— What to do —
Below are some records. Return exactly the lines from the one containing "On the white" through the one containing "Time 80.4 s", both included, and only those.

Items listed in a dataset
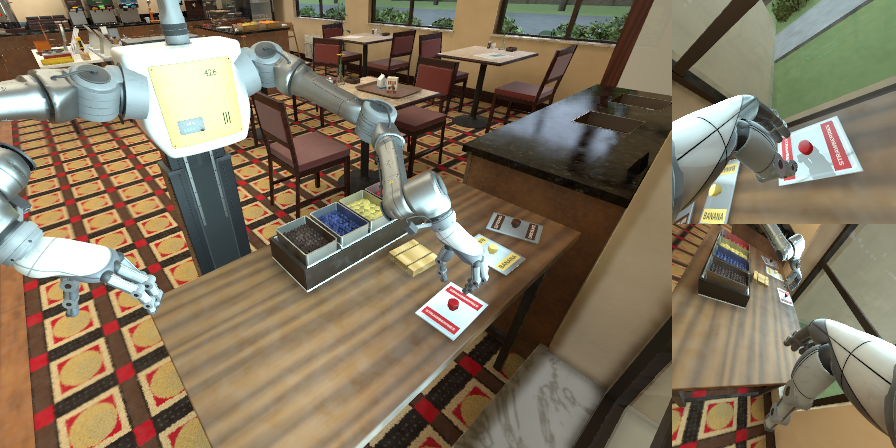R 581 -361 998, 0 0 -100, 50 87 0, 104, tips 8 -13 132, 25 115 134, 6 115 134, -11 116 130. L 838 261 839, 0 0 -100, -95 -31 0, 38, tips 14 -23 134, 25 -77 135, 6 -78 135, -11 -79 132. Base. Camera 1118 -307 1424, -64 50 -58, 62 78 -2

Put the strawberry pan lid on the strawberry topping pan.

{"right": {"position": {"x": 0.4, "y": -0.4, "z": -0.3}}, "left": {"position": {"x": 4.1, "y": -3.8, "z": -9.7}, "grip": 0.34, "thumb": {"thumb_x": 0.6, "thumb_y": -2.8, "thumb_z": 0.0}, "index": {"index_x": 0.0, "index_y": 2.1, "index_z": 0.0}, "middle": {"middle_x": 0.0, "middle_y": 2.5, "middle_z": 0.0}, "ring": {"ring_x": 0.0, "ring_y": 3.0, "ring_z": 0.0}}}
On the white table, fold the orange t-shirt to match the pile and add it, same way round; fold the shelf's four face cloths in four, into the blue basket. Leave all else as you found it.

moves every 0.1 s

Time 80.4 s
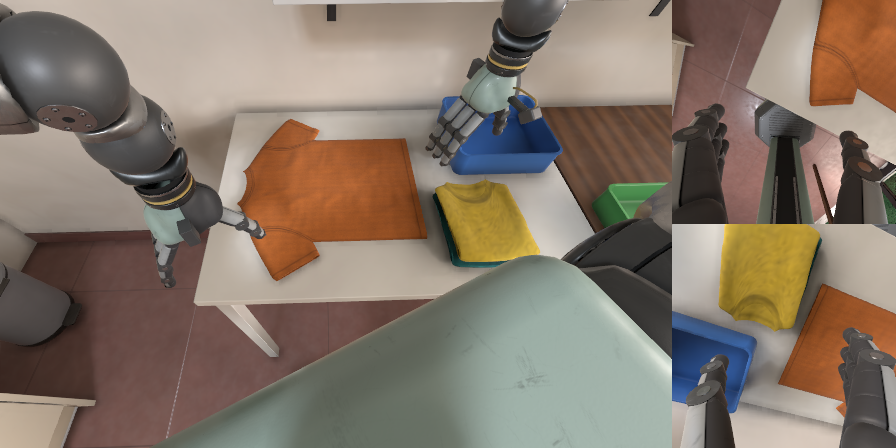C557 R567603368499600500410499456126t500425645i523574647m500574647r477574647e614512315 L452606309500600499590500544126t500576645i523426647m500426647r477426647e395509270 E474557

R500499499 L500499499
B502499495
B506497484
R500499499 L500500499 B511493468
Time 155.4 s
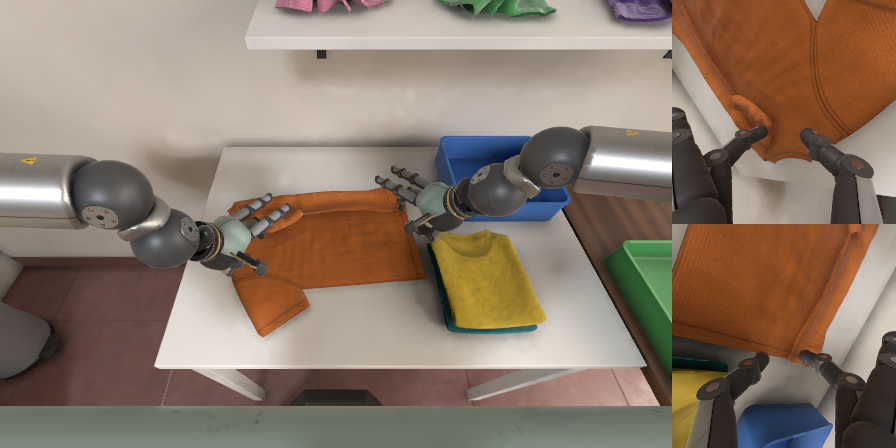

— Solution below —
On the white table, fold the orange t-shirt to match the pile and add it, same way round; fold the shelf's four face cloths in four, into the blue basket. Leave all else as you found it.

moves every 0.1 s

Time 80.4 s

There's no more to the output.